Moving Back to the Old Home Town
by Jim Terr
I had lived in Santa Fe, New Mexico for 23 years before it occurred to me to offer to move back to Las Vegas, New Mexico (the “original” Las Vegas!), 65 miles east, where I was raised, to help care for my mom, aged 92 at the time.
My brother had been doing the honors (living with her, in her beautiful red-brick Victorian we were raised in) for a year, and I thought I’d offer to relieve him. My mom couldn’t believe my offer, recalling that a year earlier, when she had asked me if I’d like to move over there, I had responded “I’d rather slit my wrists.”
My suicidal reluctance had been due to my attitude that Santa Fe was fascinating, culturally alive, hip, filled with beautiful, interesting people and romantic prospects, whereas Las Vegas (population 15,000) was insular, uninteresting, provincial, stagnant.
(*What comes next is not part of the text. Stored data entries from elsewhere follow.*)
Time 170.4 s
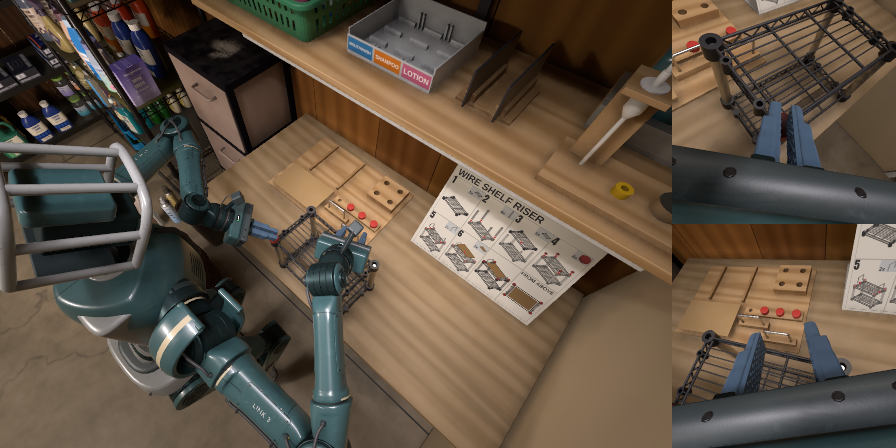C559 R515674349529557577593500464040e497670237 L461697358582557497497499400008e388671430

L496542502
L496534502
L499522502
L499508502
As I was cleaning up to move out of the place I was living in, my ever-active songwriting mind was generating a beautiful tribute song about Las Vegas, my home town, perhaps as a coping mechanism, a reflection of my deeper excitement about moving back there despite my well-developed bad attitudes about the place.
Now, a little over six months since moving back to Las Vegas, I am able to see more clearly what a tremendous transition was involved in moving back – and in gradually overcoming the horrible attitudes I had developed about my dear little old home town.